We designed our application, Carelign, to have two main feature sets: an integrated clinical data visualization dashboard and a collaborative care planning workspace that supports task management and transitions in care. It was built as a responsive web application with an Angular front-end user interface and a Microsoft SQL server cluster database. The user interface connects to its database and to our organization's many other clinical information systems using application program interfaces, HL7 messages, direct database queries, and web services ([Supplementary Appendix S1], available in the online version).[38] Our decision to build the application alongside (rather than within) the main EHR was largely motivated by our requirement of supporting a mobile, paperless handoff and rounding workflow. This was not possible within our EHR at the time (Allscripts) nor within the EHR our health system planned to implement shortly thereafter (Epic). Moreover, our team needed a platform that enabled rapid development with frequent iterations, which is often not feasible in a large, foundational application such as the EHR of a large health system.

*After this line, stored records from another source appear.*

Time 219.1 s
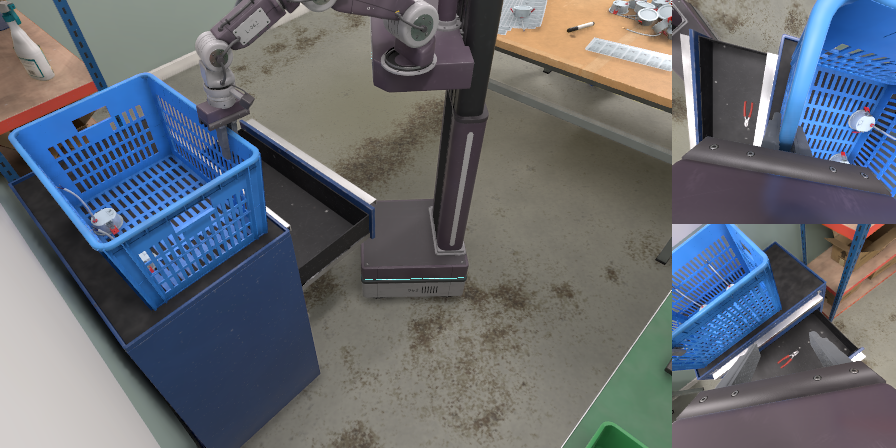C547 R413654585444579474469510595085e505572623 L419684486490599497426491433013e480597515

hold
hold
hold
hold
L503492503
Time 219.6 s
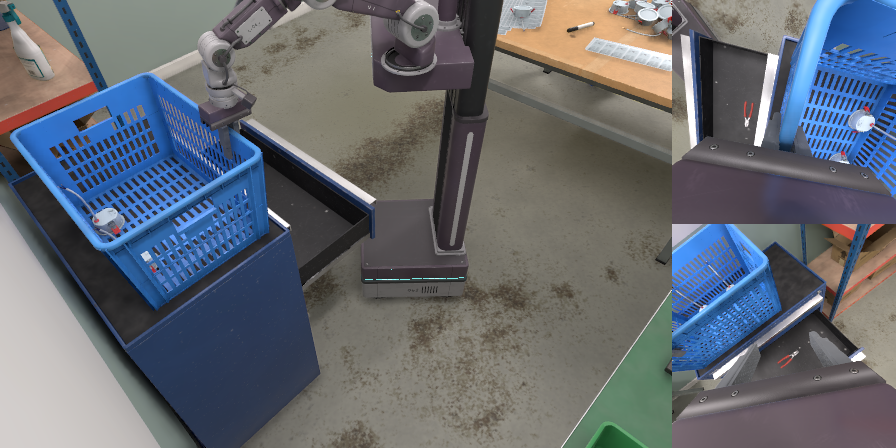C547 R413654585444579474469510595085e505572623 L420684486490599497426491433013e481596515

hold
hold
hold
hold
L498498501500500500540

Interoperable Data Visualization

We created Carelign as an interoperable, EHR-agnostic application. Prior to Carelign, our health system's providers used multiple software interfaces, including a homegrown web portal, to access clinical information on a single patient. In Carelign, EHR-generated discrete data along with user-generated, semi-structured textual information are represented in one mobile-optimized display, with elements that can be collapsed, tagged, reorganized, and otherwise manipulated for operational efficiency ([Fig. 1]). By providing clinicians with access to this information in real time at the point of care, we aimed to obviate the need to print static rounding lists and transcribe data onto them. However, given the diverse preferences and workflows of different provider groups, we preserved the ability to generate patient list printouts.

Zoom Image
Fig. 1 Optimized for mobile and desktop viewing. Carelign adapts to device form-factor while maintaining intuitive displays of data and care plan information.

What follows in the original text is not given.